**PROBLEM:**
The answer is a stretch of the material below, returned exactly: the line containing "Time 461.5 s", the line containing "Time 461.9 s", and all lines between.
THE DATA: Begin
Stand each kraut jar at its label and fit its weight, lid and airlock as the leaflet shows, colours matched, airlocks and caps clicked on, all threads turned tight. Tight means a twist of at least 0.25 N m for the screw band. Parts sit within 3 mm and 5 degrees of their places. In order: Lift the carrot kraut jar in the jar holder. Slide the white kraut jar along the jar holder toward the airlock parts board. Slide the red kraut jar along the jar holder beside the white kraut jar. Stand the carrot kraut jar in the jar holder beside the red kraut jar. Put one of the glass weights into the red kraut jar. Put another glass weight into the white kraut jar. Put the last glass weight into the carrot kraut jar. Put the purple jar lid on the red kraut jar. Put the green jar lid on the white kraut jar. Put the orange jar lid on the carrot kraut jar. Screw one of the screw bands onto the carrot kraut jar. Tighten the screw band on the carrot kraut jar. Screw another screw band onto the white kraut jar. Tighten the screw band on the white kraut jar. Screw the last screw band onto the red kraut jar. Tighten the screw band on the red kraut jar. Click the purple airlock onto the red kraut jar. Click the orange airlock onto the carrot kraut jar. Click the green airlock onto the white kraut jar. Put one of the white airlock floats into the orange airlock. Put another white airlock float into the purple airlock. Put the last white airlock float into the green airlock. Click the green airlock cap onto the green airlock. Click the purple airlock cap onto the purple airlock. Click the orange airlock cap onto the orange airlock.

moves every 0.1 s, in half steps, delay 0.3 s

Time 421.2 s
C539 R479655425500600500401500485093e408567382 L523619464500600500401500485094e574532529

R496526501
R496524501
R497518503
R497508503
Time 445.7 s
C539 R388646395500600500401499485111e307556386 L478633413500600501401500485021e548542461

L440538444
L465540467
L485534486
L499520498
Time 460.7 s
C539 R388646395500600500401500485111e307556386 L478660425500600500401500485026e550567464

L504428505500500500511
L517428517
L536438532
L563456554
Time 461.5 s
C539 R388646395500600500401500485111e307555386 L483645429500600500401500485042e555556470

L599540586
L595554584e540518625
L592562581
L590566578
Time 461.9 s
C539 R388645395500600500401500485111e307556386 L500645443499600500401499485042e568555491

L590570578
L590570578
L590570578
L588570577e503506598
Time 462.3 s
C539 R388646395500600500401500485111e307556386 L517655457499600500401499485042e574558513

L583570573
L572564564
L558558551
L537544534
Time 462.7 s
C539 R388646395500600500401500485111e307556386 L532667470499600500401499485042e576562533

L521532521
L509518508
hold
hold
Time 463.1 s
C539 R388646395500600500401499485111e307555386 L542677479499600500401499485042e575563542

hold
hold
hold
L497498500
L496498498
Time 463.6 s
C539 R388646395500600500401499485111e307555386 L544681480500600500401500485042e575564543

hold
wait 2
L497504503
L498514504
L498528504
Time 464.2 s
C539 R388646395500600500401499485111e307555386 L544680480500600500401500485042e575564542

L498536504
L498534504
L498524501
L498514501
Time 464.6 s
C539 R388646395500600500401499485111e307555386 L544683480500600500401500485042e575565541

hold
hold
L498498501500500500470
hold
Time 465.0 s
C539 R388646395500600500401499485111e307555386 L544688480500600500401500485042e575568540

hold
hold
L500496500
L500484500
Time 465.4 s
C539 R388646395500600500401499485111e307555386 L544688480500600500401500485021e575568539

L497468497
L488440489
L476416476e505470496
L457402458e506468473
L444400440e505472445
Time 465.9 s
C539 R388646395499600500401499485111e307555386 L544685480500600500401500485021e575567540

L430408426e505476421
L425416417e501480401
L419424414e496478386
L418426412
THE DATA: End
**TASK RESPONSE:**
Time 461.5 s
C539 R388646395500600500401500485111e307555386 L483645429500600500401500485042e555556470

L599540586
L595554584e540518625
L592562581
L590566578
Time 461.9 s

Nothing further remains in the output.